Oral Insulin for Prevention of Diabetes in Relatives at Risk for Type 1 Diabetes Mellitus (TN07 Oral Insulin)
Conditions: Diabetes Mellitus, Diabetes Mellitus, Type 1, Prediabetic State
Duration: 2007 – 2014
# Recruitment Centers: 18
Treatment: Oral insulin; Placebo
Available Genotype Data: No
Image Summary: No
Transplant Type: None
Does it have dialysis patients: No
Access to samples for Oral Insulin for Prevention of Diabetes in Relatives at Risk for Type 1 Diabetes Mellitus (TN07 Oral Insulin) is currently only available via collaboration. Please contact the parent study to ask about ancillary study opportunities.
Clinical Trials URL: http://www.clinicaltrials.gov/show/NCT00419562
Type 1 diabetes (T1D) is an autoimmune disease. This means that the immune system (the part of the body which helps fight infections) mistakenly attacks and destroys the cells that produce insulin (islet cells found in the pancreas). As these cells are destroyed, the body's ability to produce insulin decreases. There is evidence suggesting that repeated oral administration of an autoantigen (the same protein that the immune system is reacting to) may introduce a protective immunity and cause the immune system to stop its attack. An earlier, large scale study was done to see if oral insulin could delay or prevent the development of Type 1 diabetes in relatives at risk for developing Type 1 diabetes. The overall results showed that for the entire study population, oral insulin did not delay or prevent Type 1 diabetes.
However, an analysis that was done after the conclusion of the trial suggested a potential beneficial effect in a subgroup of participants. The participants who seemed to benefit from oral insulin had higher levels of insulin autoantibodies which are directed against insulin itself ( called mIAA). Eligible participants will be randomized to receive either oral insulin (7.5 mg of recombinant human insulin crystals) or placebo daily.
All participants randomized into TrialNet 07 were seen at a study site for a follow-up evaluation, three and six months after randomization, and every six months thereafter. Participants will be contacted by phone between 6-monthly clinic visits to assess changes in diabetes status, medication compliance and adverse events. These phone contacts will occur approximately 3 months from the date of the participants previous clinic visit.

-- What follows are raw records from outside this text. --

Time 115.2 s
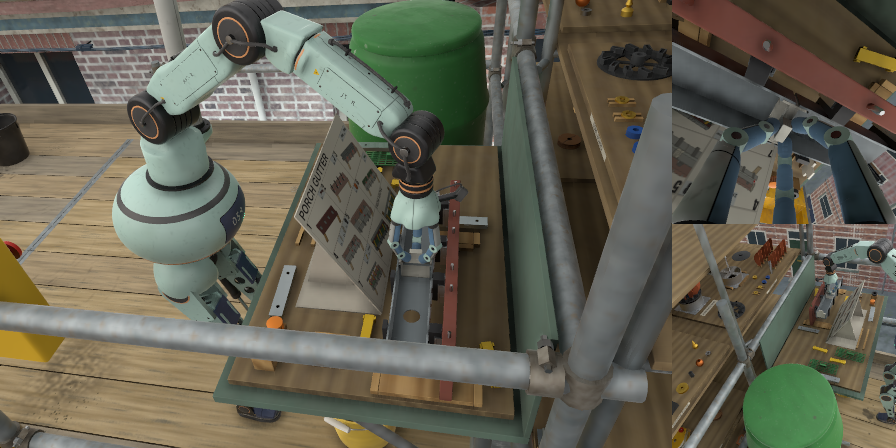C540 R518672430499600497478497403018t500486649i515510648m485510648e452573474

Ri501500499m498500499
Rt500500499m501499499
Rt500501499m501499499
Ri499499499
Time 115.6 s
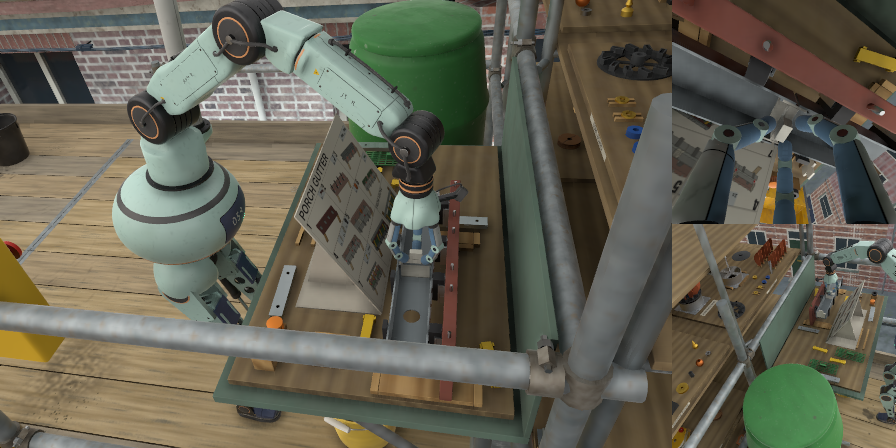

At the study visits, participants underwent assessments of their insulin production, immunologic status, and overall health. As the primary outcome measure, subjects will be followed until development of type 1 diabetes or the conclusion of the study. The trial is expected to last approximately 7-8 years or until the required amount of information is gathered.
Assess the efficacy of oral insulin in the prevention or delay of the development of Type 1 diabetes mellitus in subjects with mIAA and other autoantibodies and a proband with Type 1 diabetes.

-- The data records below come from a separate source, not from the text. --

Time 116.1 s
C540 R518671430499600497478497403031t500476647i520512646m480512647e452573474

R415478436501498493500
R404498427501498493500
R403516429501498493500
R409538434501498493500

Effect of treatment with oral insulin versus placebo in individuals in the primary stratum ( ICA+ confirmed or GAD65 and ICA512 positive on the same sample with confirmation of at least one of these autoantibodies).
Secondary analyses will be done to assess the effects of oral insulin versus placebo in other categories of subjects defined using different combinations of autoantibodies and metabolic status.
Have a proband with T1DM; mIAA confirmed positive within the previous six months; Two samples with at least one autoantibody other than mIAA positive within the previous six months; oral glucose tolerance test (OGTT) performed within 7 weeks prior to randomization in which: fasting plasma glucose < 110 mg/dL (6.1 mmol/l), and 2 hour plasma glucose < 140 mg/dL (7.8 mmol/l).
Among autoantibody-positive relatives of patients with type 1 diabetes, oral insulin at a dose of 7.5mg/d, compared with placebo, did not delay or prevent the development of type 1 diabetes over 2.7 years. These findings do not support oral insulin as used in this study for diabetes prevention.